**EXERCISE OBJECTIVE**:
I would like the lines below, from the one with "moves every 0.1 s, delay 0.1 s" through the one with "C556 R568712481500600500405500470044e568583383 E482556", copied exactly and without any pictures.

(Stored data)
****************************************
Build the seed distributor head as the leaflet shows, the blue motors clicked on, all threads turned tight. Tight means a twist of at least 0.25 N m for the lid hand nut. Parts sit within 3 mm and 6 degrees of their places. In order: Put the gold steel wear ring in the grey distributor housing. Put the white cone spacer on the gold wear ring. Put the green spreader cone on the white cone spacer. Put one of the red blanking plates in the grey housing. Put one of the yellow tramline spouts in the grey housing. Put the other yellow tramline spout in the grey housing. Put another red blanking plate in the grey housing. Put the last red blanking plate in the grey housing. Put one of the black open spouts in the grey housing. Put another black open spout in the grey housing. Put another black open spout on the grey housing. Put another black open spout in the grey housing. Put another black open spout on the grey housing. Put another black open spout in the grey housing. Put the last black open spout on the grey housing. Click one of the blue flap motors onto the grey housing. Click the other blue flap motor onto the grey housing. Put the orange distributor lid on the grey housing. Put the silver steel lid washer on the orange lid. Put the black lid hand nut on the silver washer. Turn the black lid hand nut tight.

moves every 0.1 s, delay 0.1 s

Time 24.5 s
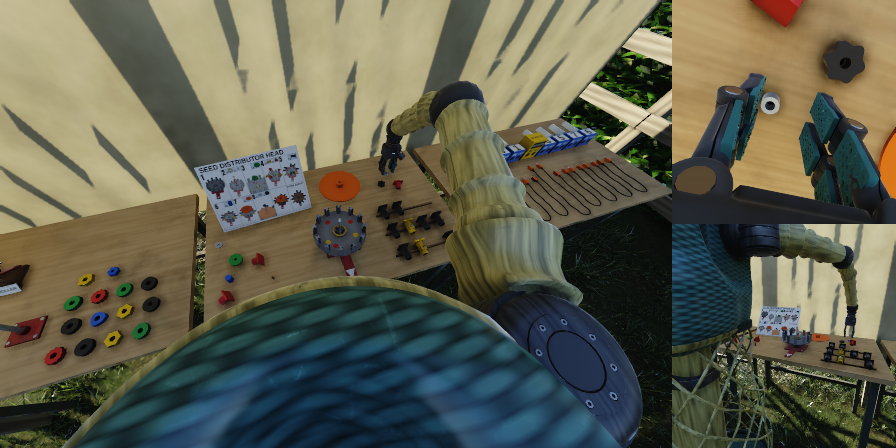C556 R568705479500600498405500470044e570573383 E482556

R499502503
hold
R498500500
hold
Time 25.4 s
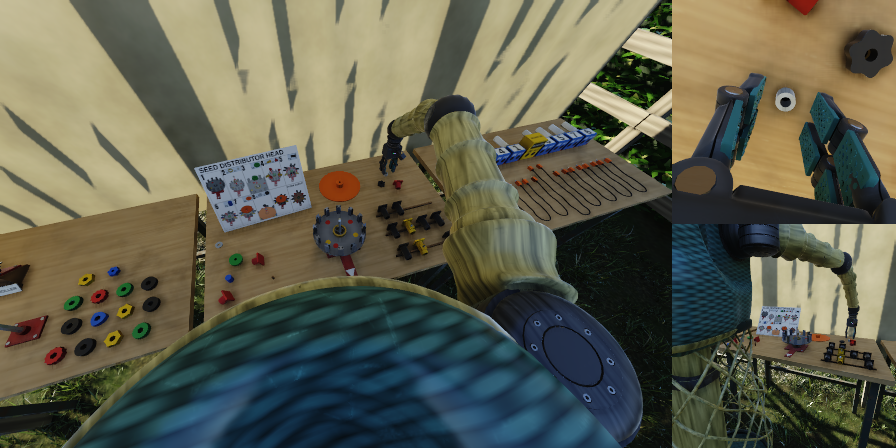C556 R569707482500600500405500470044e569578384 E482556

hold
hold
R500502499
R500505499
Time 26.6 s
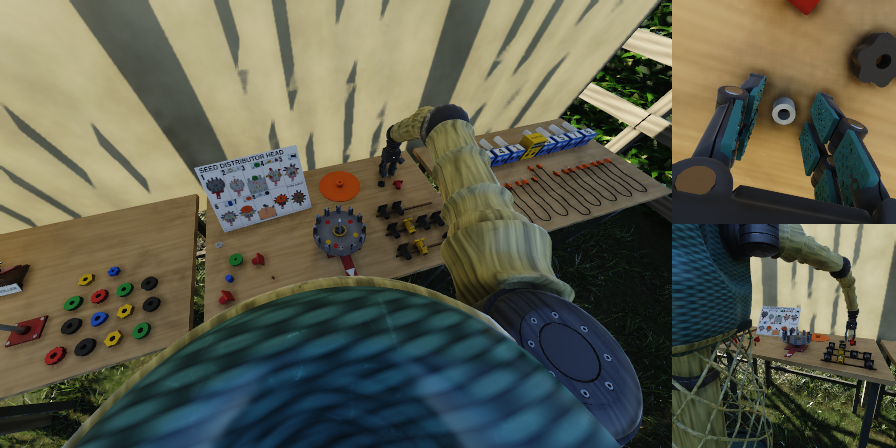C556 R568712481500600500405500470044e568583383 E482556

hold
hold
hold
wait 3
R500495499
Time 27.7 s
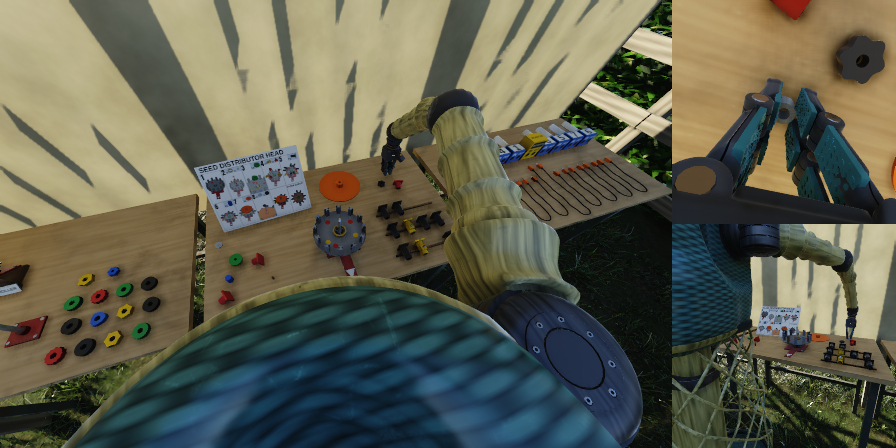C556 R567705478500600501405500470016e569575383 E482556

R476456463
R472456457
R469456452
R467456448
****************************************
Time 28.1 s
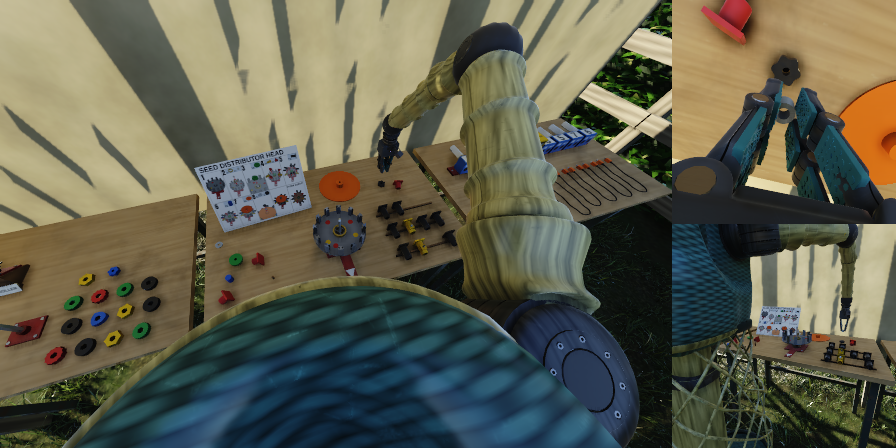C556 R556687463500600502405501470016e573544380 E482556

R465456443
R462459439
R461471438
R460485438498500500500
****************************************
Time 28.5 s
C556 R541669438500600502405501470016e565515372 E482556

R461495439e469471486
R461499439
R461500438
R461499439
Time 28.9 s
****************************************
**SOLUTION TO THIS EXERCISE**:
moves every 0.1 s, delay 0.1 s

Time 24.5 s
C556 R568705479500600498405500470044e570573383 E482556

R499502503
hold
R498500500
hold
Time 25.4 s
C556 R569707482500600500405500470044e569578384 E482556

hold
hold
R500502499
R500505499
Time 26.6 s
C556 R568712481500600500405500470044e568583383 E482556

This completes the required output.